So say a couple of interesting sources. One is a new book making waves in Washington this week, Game Change, by John Heilemann and Mark Halperin. In Jacob Heilbrunn's review in Sunday's edition, President Obama is said to be described in just that manner by the authors.
In “Game Change,” Obama emerges as the most incisive, most disciplined and, in important ways, most conservative of all the contenders. He assembled a crack team that did not engage in the internecine warfare that afflicted his opponents. And his evidently spotless personal history helped insulate him from the buffetings his counterparts suffered as their tumultuous lives came under forensic scrutiny. Even the crisis of his relationship with the Rev. Jeremiah Wright faded against the image of the faithful, even uxorious, husband and devoted father of two young daughters.
Conservative blogger Andrew Sullivan has described Obama in similar terms in response to several speeches, most recently his acceptance of the Nobel Peace Prize.

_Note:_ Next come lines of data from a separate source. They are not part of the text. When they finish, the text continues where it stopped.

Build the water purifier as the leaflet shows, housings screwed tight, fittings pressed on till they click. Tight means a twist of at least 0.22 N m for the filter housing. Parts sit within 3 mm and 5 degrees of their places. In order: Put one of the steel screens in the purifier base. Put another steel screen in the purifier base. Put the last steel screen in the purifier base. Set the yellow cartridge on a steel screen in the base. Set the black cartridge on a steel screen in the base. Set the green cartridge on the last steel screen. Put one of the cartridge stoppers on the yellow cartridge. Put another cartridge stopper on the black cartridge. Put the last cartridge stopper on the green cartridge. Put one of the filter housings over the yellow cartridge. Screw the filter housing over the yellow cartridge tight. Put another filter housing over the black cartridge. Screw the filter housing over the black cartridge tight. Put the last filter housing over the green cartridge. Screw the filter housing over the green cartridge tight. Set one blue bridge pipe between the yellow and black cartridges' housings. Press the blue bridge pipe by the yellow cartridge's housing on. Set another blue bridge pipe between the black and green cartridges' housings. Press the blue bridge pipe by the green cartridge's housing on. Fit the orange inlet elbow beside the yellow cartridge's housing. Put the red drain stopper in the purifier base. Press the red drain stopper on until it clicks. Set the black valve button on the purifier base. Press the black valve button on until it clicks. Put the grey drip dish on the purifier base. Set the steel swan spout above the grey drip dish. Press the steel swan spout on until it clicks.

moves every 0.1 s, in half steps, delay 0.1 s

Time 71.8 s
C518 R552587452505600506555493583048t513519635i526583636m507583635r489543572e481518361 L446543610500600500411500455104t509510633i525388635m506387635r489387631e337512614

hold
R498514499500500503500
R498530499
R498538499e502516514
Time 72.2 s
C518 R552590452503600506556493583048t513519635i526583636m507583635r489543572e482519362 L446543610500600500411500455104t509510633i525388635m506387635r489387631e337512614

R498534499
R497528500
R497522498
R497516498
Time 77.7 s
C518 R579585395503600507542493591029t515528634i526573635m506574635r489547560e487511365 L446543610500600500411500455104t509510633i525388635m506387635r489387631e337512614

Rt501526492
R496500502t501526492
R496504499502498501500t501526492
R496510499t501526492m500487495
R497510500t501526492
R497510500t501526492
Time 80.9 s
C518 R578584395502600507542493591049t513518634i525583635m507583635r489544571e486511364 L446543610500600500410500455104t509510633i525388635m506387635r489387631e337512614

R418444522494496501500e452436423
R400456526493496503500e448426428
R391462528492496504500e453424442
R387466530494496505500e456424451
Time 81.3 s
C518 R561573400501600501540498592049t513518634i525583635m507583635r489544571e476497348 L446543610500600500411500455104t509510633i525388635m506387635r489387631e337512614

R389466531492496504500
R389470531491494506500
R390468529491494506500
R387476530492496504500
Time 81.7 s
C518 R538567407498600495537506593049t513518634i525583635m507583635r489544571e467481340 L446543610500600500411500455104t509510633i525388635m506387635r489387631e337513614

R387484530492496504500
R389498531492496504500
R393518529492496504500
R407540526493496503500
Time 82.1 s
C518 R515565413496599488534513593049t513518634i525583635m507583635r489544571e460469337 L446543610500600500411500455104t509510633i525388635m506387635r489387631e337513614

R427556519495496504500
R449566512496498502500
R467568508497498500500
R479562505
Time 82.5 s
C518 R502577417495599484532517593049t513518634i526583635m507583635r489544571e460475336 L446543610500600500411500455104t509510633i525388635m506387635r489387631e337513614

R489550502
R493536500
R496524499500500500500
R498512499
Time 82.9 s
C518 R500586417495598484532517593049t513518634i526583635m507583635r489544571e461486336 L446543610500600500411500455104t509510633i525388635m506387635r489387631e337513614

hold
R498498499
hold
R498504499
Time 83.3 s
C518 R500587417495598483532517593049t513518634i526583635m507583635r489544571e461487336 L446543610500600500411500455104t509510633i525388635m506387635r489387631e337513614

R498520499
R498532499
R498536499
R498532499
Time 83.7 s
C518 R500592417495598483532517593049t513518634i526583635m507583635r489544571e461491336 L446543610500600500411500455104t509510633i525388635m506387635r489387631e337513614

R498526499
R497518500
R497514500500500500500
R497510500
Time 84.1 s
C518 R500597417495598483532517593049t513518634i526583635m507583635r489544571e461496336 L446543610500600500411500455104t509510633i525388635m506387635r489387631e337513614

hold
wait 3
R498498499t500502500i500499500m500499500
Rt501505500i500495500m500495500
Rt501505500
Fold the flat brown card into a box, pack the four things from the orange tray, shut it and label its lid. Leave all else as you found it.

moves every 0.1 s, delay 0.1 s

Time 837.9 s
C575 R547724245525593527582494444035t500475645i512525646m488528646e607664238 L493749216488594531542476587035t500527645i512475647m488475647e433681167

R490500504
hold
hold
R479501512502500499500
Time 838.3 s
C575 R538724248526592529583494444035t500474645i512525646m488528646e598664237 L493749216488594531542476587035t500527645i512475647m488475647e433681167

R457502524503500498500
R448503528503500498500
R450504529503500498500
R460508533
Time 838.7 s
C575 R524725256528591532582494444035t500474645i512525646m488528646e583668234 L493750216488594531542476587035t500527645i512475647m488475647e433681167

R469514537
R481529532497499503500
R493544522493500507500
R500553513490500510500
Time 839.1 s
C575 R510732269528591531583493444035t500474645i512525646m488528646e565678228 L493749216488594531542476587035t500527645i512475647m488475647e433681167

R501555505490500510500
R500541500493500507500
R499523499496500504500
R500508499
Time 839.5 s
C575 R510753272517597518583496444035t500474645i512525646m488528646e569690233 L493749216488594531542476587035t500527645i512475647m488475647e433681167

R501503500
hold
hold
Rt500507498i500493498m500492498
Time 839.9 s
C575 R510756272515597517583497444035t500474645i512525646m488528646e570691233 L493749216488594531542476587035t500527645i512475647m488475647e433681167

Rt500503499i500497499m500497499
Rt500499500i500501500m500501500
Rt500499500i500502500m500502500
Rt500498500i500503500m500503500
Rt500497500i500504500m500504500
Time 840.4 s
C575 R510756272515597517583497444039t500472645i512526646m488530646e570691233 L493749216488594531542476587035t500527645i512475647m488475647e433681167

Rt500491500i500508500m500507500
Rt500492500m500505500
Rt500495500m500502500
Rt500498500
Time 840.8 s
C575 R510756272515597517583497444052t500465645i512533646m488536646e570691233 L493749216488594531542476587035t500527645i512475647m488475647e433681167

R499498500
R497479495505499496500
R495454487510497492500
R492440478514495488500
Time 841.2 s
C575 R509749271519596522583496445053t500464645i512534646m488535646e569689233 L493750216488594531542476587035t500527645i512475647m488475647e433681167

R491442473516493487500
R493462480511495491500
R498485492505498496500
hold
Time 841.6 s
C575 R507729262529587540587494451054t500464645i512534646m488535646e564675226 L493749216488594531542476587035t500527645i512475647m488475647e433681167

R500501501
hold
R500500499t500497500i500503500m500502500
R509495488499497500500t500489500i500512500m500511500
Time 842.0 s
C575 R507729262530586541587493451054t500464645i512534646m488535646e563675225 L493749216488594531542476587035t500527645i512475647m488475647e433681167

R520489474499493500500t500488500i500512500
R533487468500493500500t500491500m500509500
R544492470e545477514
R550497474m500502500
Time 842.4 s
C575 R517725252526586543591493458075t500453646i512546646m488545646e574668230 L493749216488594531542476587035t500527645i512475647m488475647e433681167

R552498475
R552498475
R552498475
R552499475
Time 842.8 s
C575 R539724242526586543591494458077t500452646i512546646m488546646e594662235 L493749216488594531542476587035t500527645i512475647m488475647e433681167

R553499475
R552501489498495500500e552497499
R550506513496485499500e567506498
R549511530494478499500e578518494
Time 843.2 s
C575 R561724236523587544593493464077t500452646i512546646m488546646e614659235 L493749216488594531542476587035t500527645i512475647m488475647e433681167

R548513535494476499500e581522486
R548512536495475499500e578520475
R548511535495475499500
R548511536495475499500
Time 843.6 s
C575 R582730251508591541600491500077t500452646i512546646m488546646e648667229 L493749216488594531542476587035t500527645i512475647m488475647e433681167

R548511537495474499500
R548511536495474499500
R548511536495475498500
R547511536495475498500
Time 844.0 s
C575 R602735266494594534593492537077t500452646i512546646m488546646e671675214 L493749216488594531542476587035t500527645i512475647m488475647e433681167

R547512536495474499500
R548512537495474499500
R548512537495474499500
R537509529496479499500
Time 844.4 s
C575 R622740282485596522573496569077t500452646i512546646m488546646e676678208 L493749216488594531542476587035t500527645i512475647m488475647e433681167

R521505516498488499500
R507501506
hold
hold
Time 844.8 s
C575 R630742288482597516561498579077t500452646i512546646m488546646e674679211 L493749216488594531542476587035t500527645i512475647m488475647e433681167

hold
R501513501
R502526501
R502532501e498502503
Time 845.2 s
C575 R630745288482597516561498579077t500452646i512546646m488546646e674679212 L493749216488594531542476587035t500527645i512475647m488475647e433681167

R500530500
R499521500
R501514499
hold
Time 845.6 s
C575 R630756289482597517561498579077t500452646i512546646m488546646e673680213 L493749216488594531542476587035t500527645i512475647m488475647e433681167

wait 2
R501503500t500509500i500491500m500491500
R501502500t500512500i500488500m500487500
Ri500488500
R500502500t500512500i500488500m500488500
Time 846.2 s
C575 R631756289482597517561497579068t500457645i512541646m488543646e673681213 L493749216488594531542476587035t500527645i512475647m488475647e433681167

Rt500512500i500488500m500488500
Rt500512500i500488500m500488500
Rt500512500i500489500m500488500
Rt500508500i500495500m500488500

And this is the critical distinction between Bush and Obama: Obama is far more conservative than his predecessor. He sees that the profound flaws in human nature affect us as well as them; that we "face the world as it is," not as we would like it to be; that the decision to go to war is a moral and a pragmatic one; that ends have to be balanced by a shrewd and sometimes cold-eyed assessment of means.
Previously, Sullivan used the same term to describe the President in a foreign policy speech.
This speech, to my mind, was a conservative one by a conservative president who seeks first and foremost to use existing institutions to address the new challenges of the moment, and then seeks pragmatic compromises, always open to future checks and balances, in those places where such institutions clearly need reform and adjustment. The speech does not shrink from clear positions but it always does so from a place of reason and authority as opposed to politics and power. It is a presidential speech - from a man who seeks to unite and lead this country forward, rather than someone who sees fear and division as a tool to be exploited.
Here, Sullivan makes an interesting distinction in response to criticism of Obama from a self-described liberal reader.
What strikes me about Obama is not that he is conservative or liberal, it is his policy liberalism with conservative temperament. It is his movement beyond these exhausted ideologies.